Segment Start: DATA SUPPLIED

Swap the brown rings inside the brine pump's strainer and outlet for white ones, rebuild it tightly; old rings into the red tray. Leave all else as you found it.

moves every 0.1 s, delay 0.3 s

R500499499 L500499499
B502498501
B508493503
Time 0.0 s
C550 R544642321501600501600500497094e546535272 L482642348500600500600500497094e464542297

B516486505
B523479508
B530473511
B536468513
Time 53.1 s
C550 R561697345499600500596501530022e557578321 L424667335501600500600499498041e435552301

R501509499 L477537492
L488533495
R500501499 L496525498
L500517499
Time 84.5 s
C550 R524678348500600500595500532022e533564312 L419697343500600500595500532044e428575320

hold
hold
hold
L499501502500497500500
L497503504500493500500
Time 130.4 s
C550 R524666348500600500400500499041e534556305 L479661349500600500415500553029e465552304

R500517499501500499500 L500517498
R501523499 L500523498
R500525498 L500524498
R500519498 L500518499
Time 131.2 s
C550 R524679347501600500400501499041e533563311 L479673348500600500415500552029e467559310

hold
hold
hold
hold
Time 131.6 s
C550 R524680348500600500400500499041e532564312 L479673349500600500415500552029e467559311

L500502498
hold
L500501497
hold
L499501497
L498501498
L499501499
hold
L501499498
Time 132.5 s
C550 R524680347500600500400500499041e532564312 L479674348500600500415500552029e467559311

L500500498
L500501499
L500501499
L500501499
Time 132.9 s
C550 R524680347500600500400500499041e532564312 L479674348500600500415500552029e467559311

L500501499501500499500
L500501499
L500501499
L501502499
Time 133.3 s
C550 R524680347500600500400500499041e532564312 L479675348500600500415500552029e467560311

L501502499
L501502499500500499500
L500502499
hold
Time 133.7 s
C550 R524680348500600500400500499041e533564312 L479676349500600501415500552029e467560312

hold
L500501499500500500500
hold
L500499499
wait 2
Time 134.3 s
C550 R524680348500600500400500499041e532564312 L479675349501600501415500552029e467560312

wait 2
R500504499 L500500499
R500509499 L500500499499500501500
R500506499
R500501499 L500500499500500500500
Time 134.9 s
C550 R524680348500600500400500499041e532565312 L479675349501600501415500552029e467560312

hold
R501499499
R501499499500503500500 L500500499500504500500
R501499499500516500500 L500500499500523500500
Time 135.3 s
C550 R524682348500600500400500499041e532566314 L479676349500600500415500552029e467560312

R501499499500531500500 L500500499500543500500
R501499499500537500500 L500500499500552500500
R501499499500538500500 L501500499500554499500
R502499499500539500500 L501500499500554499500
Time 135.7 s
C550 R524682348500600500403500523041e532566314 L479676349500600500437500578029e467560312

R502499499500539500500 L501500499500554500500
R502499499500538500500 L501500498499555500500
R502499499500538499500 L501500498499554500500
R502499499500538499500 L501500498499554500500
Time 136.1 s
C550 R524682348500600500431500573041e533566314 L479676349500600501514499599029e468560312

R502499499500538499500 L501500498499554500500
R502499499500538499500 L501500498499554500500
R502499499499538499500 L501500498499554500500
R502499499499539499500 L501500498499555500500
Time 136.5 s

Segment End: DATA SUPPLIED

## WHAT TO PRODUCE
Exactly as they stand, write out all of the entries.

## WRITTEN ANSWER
Swap the brown rings inside the brine pump's strainer and outlet for white ones, rebuild it tightly; old rings into the red tray. Leave all else as you found it.

moves every 0.1 s, delay 0.3 s

R500499499 L500499499
B502498501
B508493503
Time 0.0 s
C550 R544642321501600501600500497094e546535272 L482642348500600500600500497094e464542297

B516486505
B523479508
B530473511
B536468513
Time 53.1 s
C550 R561697345499600500596501530022e557578321 L424667335501600500600499498041e435552301

R501509499 L477537492
L488533495
R500501499 L496525498
L500517499
Time 84.5 s
C550 R524678348500600500595500532022e533564312 L419697343500600500595500532044e428575320

hold
hold
hold
L499501502500497500500
L497503504500493500500
Time 130.4 s
C550 R524666348500600500400500499041e534556305 L479661349500600500415500553029e465552304

R500517499501500499500 L500517498
R501523499 L500523498
R500525498 L500524498
R500519498 L500518499
Time 131.2 s
C550 R524679347501600500400501499041e533563311 L479673348500600500415500552029e467559310

hold
hold
hold
hold
Time 131.6 s
C550 R524680348500600500400500499041e532564312 L479673349500600500415500552029e467559311

L500502498
hold
L500501497
hold
L499501497
L498501498
L499501499
hold
L501499498
Time 132.5 s
C550 R524680347500600500400500499041e532564312 L479674348500600500415500552029e467559311

L500500498
L500501499
L500501499
L500501499
Time 132.9 s
C550 R524680347500600500400500499041e532564312 L479674348500600500415500552029e467559311

L500501499501500499500
L500501499
L500501499
L501502499
Time 133.3 s
C550 R524680347500600500400500499041e532564312 L479675348500600500415500552029e467560311

L501502499
L501502499500500499500
L500502499
hold
Time 133.7 s
C550 R524680348500600500400500499041e533564312 L479676349500600501415500552029e467560312

hold
L500501499500500500500
hold
L500499499
wait 2
Time 134.3 s
C550 R524680348500600500400500499041e532564312 L479675349501600501415500552029e467560312

wait 2
R500504499 L500500499
R500509499 L500500499499500501500
R500506499
R500501499 L500500499500500500500
Time 134.9 s
C550 R524680348500600500400500499041e532565312 L479675349501600501415500552029e467560312

hold
R501499499
R501499499500503500500 L500500499500504500500
R501499499500516500500 L500500499500523500500
Time 135.3 s
C550 R524682348500600500400500499041e532566314 L479676349500600500415500552029e467560312

R501499499500531500500 L500500499500543500500
R501499499500537500500 L500500499500552500500
R501499499500538500500 L501500499500554499500
R502499499500539500500 L501500499500554499500
Time 135.7 s
C550 R524682348500600500403500523041e532566314 L479676349500600500437500578029e467560312

R502499499500539500500 L501500499500554500500
R502499499500538500500 L501500498499555500500
R502499499500538499500 L501500498499554500500
R502499499500538499500 L501500498499554500500
Time 136.1 s
C550 R524682348500600500431500573041e533566314 L479676349500600501514499599029e468560312

R502499499500538499500 L501500498499554500500
R502499499500538499500 L501500498499554500500
R502499499499538499500 L501500498499554500500
R502499499499539499500 L501500498499555500500
Time 136.5 s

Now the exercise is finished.